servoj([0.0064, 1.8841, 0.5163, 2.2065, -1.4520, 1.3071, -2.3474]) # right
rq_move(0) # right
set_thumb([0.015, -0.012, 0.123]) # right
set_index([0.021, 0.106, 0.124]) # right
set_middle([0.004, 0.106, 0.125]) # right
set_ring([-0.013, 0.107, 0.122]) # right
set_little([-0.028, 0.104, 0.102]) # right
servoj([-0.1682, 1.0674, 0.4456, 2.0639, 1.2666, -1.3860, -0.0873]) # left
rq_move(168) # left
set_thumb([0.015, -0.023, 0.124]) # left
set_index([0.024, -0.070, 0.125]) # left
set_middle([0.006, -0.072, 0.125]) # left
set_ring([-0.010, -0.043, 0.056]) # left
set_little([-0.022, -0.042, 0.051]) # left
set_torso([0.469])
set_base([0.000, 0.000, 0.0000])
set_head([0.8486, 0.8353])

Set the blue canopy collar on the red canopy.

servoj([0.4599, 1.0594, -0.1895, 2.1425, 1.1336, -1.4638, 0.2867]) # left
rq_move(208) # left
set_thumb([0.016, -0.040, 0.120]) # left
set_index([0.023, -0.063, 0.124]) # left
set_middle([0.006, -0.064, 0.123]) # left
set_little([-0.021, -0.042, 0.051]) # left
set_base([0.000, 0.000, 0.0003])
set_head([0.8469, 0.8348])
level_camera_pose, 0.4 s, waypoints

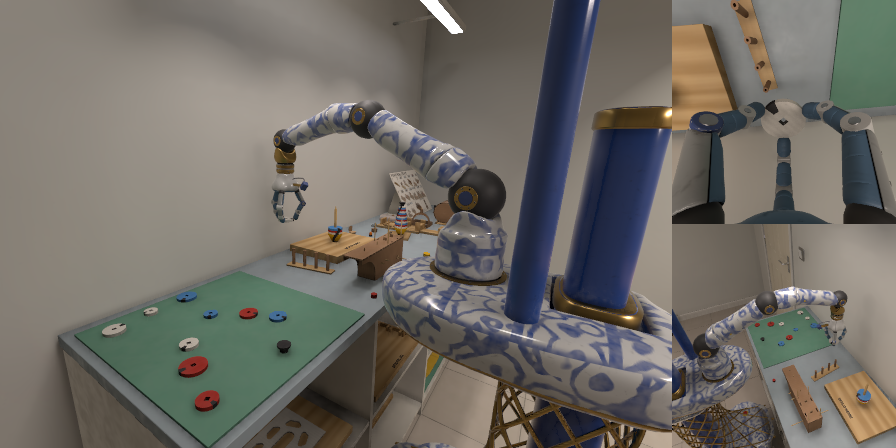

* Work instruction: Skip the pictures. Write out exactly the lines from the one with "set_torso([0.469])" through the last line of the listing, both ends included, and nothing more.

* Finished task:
set_torso([0.469])
set_base([0.000, 0.000, 0.0000])
set_head([0.8486, 0.8353])

Set the blue canopy collar on the red canopy.

servoj([0.4599, 1.0594, -0.1895, 2.1425, 1.1336, -1.4638, 0.2867]) # left
rq_move(208) # left
set_thumb([0.016, -0.040, 0.120]) # left
set_index([0.023, -0.063, 0.124]) # left
set_middle([0.006, -0.064, 0.123]) # left
set_little([-0.021, -0.042, 0.051]) # left
set_base([0.000, 0.000, 0.0003])
set_head([0.8469, 0.8348])
level_camera_pose, 0.4 s, waypoints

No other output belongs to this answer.